Five Healthy Habits that Decrease the Risk of Stroke in Women
Stroke is the third leading cause of death after heart disease and cancer in women. One in five women will experience a stroke in her lifetime.
Although death rates from stroke have significantly decreased since the 1950s due to improved control of high blood pressure and other known risk factors, methods used to control the risks are considered to be inadequate.
A stroke is described as a sudden onset of persistent decreasing function in neurological functions that results when there is either an obstruction or rupture of the arterial system that is not due to brain trauma, tumor, or other cause.

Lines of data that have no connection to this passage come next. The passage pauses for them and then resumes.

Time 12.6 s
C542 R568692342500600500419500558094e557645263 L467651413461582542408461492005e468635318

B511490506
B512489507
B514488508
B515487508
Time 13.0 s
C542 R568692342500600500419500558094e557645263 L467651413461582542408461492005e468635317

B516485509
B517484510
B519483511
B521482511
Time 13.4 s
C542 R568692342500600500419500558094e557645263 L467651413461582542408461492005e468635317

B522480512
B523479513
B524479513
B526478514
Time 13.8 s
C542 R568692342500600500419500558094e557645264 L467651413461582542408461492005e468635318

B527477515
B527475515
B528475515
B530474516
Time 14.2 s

According to the CDC, the occurrence of stroke is higher among black women than among white women.
Risk factors for stroke in women include but are not limited to the following:
- Hormone Therapy
- Atrial Fibrillation
A recent research study is suggesting once more that healthy habits can reduce the risk of stroke in women by half. Specifically there are five healthy habits that might aid in reducing the risk which includes:
- Healthy Diet
- Drinking Alcohol in Moderation
- Never Smoke
- Physically Active
- Healthy Body Weight
Eating a Healthy Diet Reduces Risk of Stroke in Women
What is a healthy diet? In this study, researchers considered a healthy diet as one within the top 50 percent of a food score that measured how often the women ate fruits, vegetables, low-fat dairy foods and other healthy fare.

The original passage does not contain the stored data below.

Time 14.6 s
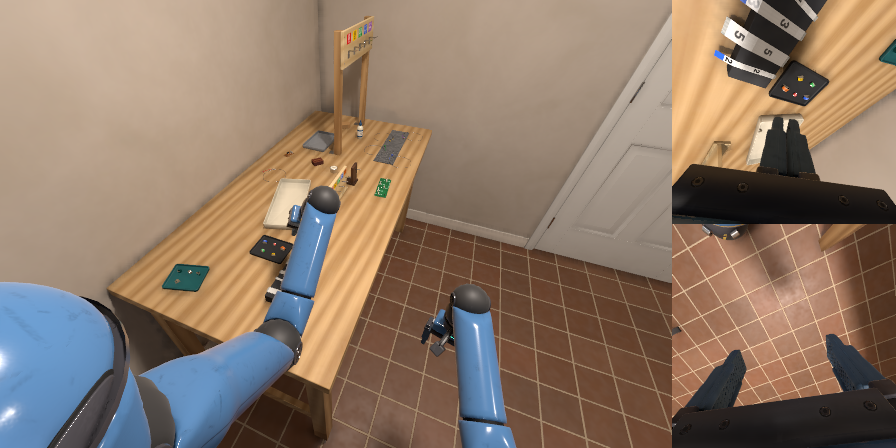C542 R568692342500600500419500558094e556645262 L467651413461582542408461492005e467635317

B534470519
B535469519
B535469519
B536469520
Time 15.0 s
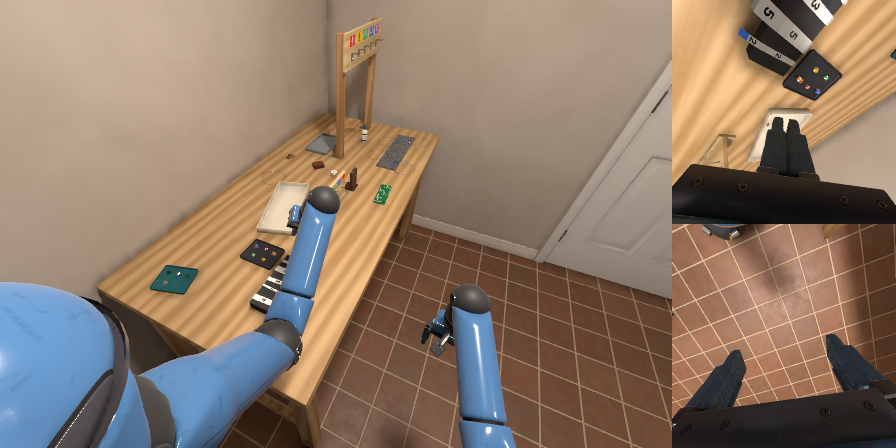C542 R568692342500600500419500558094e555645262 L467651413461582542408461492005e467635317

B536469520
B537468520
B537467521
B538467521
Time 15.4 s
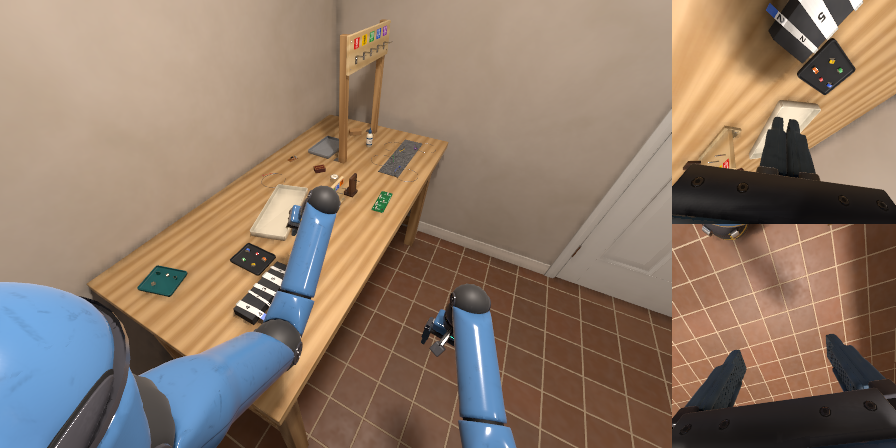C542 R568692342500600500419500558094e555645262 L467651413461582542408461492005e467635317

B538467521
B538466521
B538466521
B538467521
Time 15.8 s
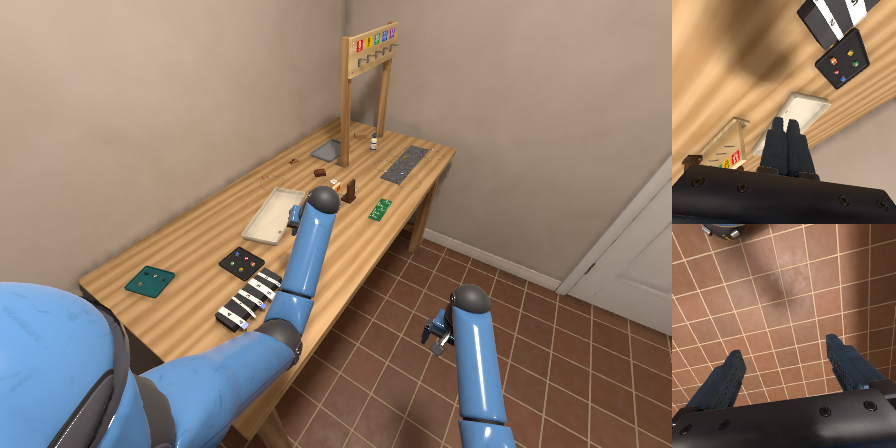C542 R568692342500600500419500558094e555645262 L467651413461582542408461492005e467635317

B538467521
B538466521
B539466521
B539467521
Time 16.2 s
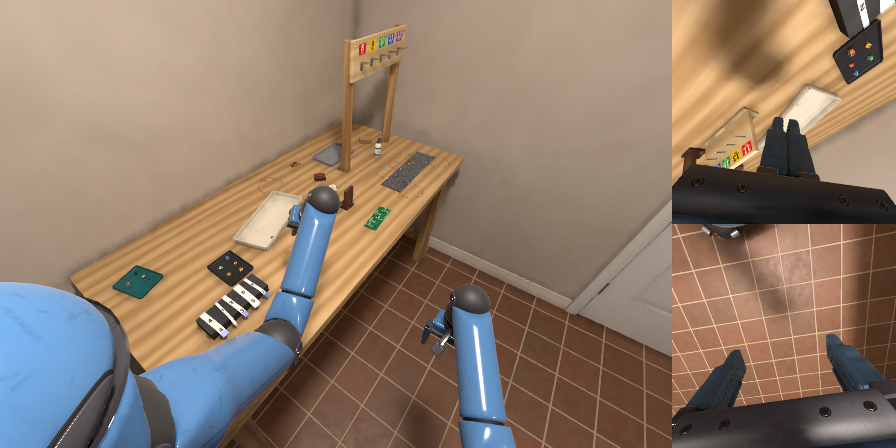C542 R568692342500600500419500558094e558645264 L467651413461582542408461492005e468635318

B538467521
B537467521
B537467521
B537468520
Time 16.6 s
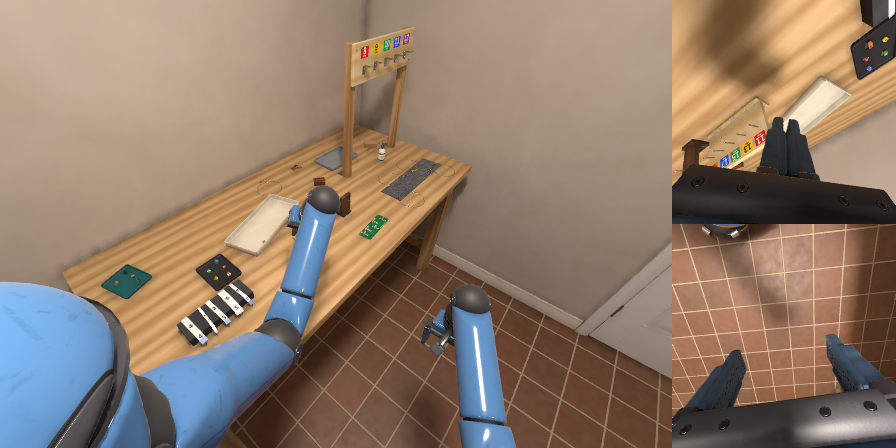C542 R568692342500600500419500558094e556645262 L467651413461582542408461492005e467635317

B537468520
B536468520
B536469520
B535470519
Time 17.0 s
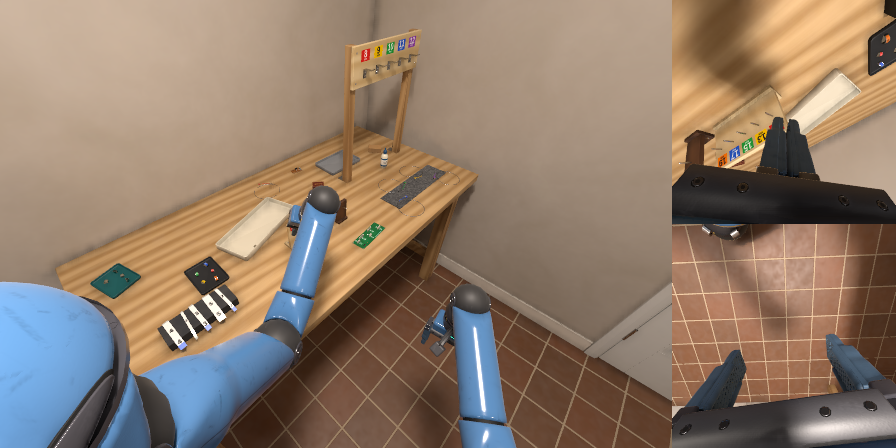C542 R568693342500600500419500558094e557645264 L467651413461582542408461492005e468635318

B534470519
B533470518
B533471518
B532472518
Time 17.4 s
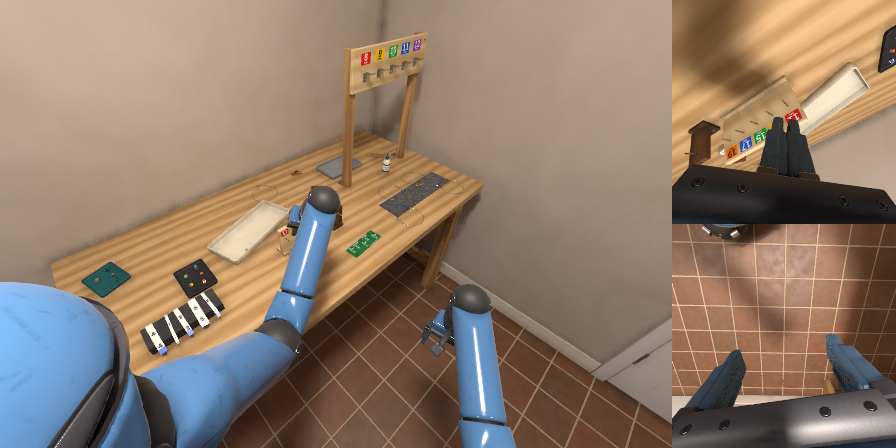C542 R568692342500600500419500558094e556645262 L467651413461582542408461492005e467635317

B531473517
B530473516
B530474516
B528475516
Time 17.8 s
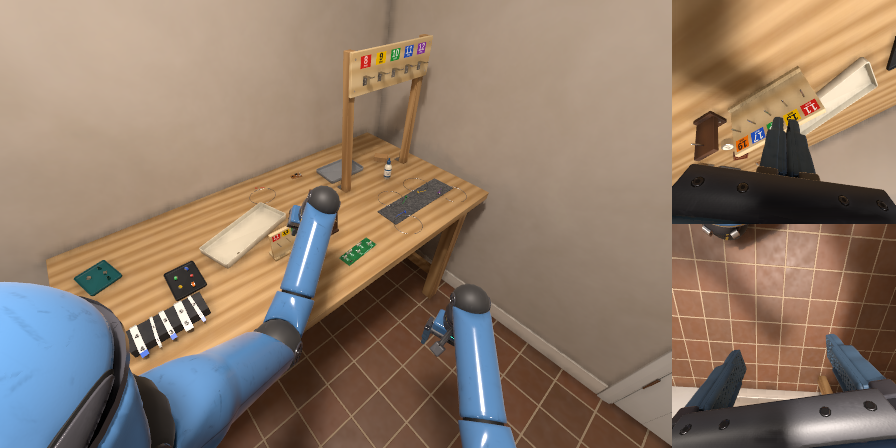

A separate large-scale Swedish study revealed that women who ate the most fruits and vegetables had a 17% lower risk of any kind of stroke. Women with heart disease who consumed an increased amount of fruits and vegetables had a 57% lower risk of stroke.

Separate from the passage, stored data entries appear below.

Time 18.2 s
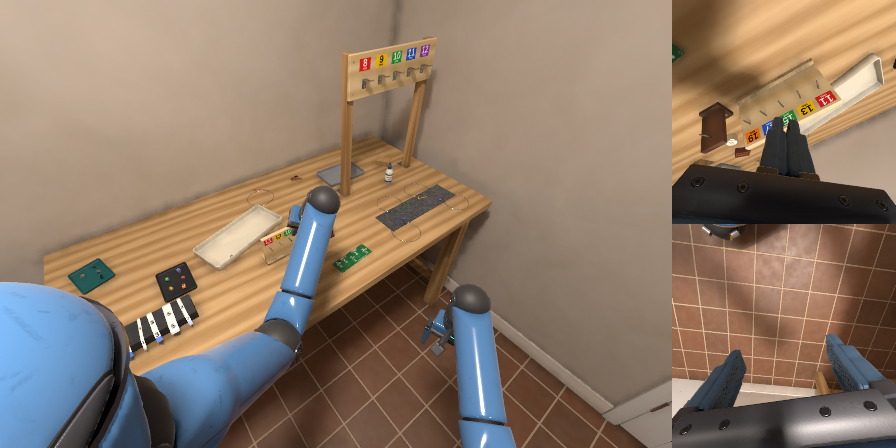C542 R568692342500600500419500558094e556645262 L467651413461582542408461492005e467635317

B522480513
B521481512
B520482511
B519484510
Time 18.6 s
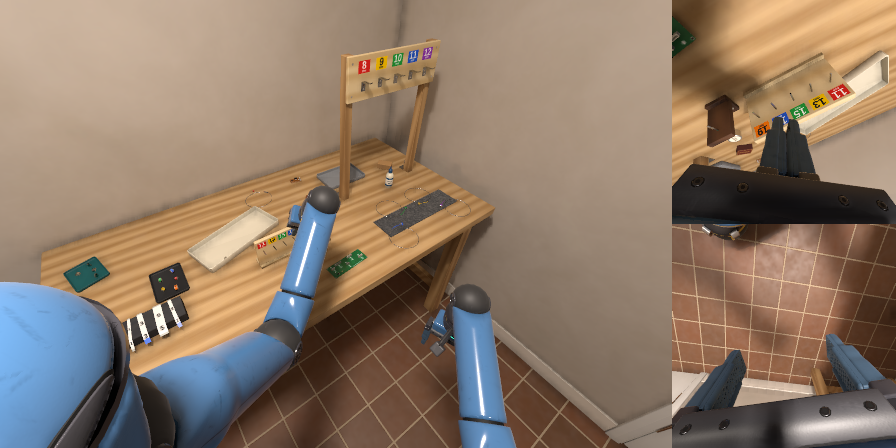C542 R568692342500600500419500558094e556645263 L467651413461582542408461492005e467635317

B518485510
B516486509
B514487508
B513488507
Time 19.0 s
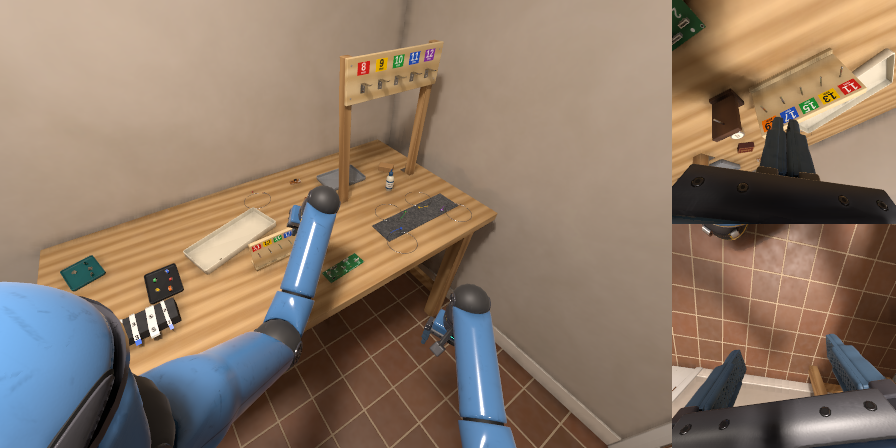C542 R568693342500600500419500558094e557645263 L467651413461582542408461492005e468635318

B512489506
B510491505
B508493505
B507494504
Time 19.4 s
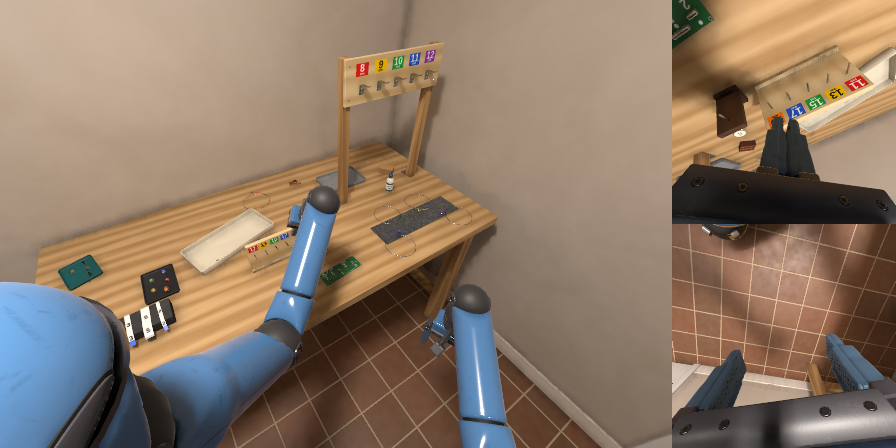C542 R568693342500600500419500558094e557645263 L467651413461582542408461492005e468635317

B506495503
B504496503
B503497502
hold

For women who need to lose weight, experts recommend that in addition to exercise, women can decrease their caloric intake by 500 calories per day.
Drinking Alcohol in Moderation Reduces Risk of Stroke in Women
What constitutes drinking alcohol in moderation? In the research study, moderate alcohol intake was defined as three to nine drinks a week. Experts go as far to indicate that women should not drink any more than one drink per day, Women who drink two or more drinks per day actually increase their risk for stroke significantly.
Women Should Stop Smoking to Reduce Risk of Stroke
Women should stop smoking to aid in reducing the risk for stroke. Smoking can more double the risk for stroke due to it's various effects on the body such as raising blood pressure, lowering HDL and its impact to blood vessels. Women who live with smokers or are frequently exposed to smokers are also at significant risk for stroke.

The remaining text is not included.